Damian Osajda, professor

The department’s Deputy Head of Research, Mikael Rørdam, greets the appointment welcome:

“I am happy for Damian’s well-deserved promotion and to witness him establishing a lively research group in geometric group theory at the department.”

Damian Osajda has since September 2022 been employed as an associate professor at the department's section of Analysis & Quantum, with dual affiliation to the Algebra & Geometry section.

Damian is from Poland and obtained his PhD from the Department of Mathematics at the Polish Academy of Sciences in 2004. Since then, he has held postdoc positions in Paris, Berkeley, Strasbourg, and Lille. He was a visiting researcher in Montreal and has been employed in Vienna and at the University of Wrocław and the Polish Academy of Sciences.

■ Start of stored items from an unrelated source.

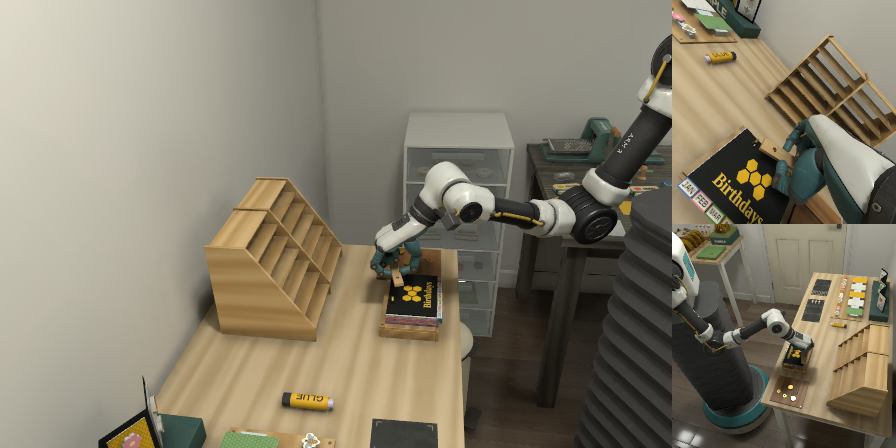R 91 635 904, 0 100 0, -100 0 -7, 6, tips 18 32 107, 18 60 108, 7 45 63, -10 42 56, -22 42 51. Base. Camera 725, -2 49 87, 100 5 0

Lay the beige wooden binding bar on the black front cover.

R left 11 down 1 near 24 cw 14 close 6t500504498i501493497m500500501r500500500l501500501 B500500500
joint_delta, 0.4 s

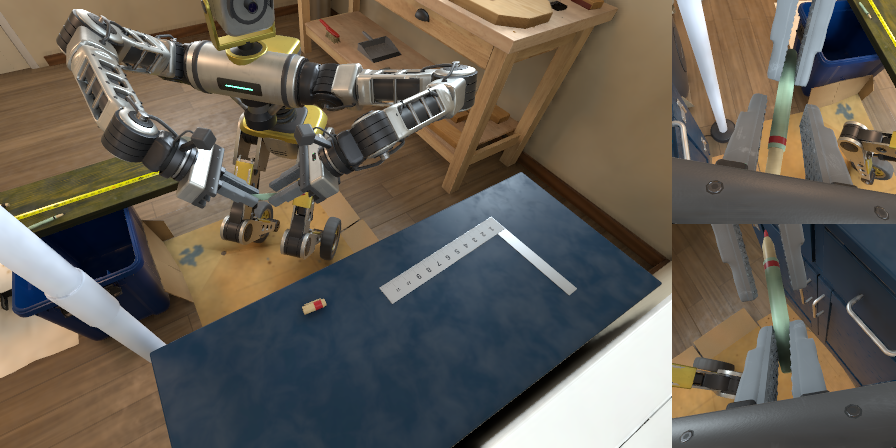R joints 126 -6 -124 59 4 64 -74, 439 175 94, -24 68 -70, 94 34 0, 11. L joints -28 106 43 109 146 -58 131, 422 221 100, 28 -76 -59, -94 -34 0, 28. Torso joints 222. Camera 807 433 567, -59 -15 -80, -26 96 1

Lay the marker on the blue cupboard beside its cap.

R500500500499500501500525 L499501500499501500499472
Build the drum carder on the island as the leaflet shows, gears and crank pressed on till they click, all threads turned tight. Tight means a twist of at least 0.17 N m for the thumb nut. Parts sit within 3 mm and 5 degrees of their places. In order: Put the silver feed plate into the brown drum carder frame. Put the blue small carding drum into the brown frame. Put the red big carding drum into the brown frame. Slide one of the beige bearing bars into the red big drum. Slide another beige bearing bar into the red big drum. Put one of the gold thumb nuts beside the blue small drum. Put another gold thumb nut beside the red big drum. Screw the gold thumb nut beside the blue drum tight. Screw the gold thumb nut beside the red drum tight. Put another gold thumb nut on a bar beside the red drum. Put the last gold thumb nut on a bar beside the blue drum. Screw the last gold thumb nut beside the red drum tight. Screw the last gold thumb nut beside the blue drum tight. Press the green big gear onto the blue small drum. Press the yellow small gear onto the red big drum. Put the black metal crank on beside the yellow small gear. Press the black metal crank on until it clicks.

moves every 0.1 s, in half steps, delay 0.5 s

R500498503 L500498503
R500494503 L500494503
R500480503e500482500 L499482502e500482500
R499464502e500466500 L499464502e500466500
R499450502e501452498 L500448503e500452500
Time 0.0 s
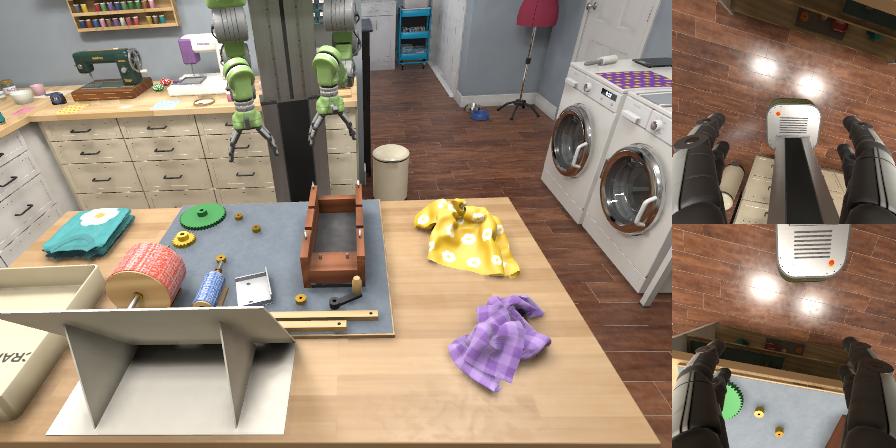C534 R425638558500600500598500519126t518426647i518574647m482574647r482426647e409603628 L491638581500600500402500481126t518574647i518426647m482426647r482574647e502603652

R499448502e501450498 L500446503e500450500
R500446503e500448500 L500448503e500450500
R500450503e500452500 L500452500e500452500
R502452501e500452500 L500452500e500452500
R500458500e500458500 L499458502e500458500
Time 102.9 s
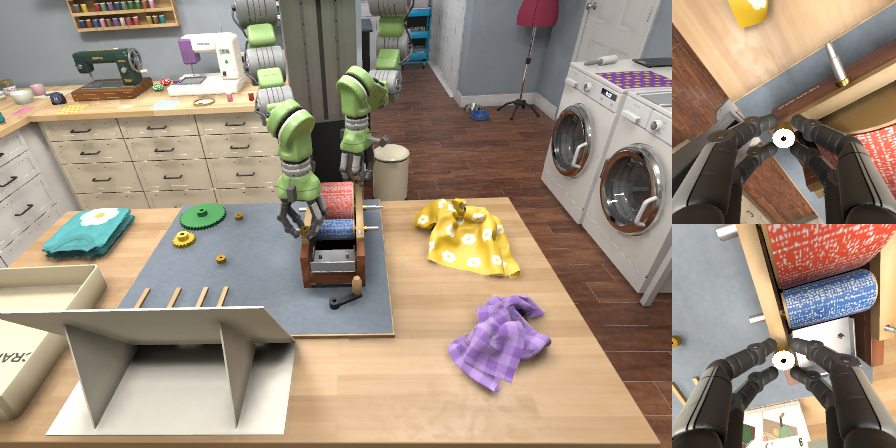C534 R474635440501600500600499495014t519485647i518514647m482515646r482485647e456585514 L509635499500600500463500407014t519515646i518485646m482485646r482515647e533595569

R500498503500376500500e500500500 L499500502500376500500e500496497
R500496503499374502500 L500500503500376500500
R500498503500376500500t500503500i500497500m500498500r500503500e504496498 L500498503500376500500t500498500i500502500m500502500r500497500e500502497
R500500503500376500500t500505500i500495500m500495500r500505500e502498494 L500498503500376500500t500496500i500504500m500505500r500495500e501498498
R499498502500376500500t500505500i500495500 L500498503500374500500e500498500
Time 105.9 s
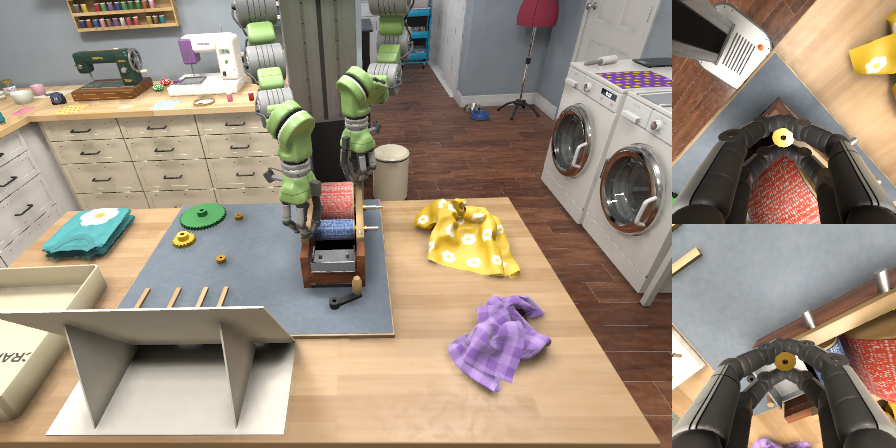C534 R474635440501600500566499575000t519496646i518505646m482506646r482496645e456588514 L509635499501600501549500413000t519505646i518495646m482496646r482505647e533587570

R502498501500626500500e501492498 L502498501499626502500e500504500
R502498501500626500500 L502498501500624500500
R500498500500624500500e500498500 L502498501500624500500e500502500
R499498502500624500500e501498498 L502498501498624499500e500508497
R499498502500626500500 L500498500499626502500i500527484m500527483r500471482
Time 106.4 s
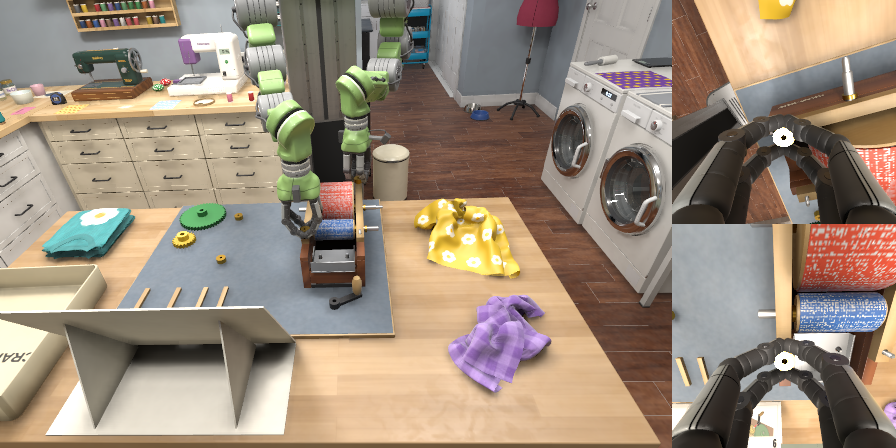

Damian's main area of research is Geometric Group Theory, with the main field of expertise being groups acting on spaces with some nonpositive curvature-like features.

Damian has received two of the most prestigious Polish mathematical awards: the Institute of Mathematics of the Polish Academy of Sciences Prize for outstanding scientific achievements in mathematics in 2020, and the Main Stefan Banach Prize of the Polish Mathematical Society in 2021.

Pure mathematics

In December 2023 Damian received The Carlsberg Foundation’s Semper Ardens Accelerate grant for his research project “Groups and Nonpositive Curvature”. The grant financed two students and one post-doc for his research group.

He explained the project like this:

“What: This research project is in pure mathematics. We will study “groups”. “Group” is a mathematical concept describing symmetries of the object, e.g. of a space, a graph, a polyhedron. It can be thought of as a pattern describing symmetries. Many such pattern groups have been known and studied already for a long time. We intend to give new insight into such classical groups and find new ones.

“Why: Symmetries are of fundamental importance in understanding the Universe, both in macro- and micro-scale. In the first case, time and space symmetries are responsible for basic conservation laws, the foundation of modern physics. At the micro level, symmetries of particles determine their chemical features, which e.g. lie at the root of intriguing properties of proteins, or viruses.

“How: Our approach to studying groups is via the Geometric Group Theory. It is a relatively new area of mathematics employing geometric methods to study groups. A fundamental tool for our approach to groups is “nonpositive curvature”. The notion originates in a very classical mathematical field of “Riemannian geometry” seemingly far from the very algebraic context of groups.”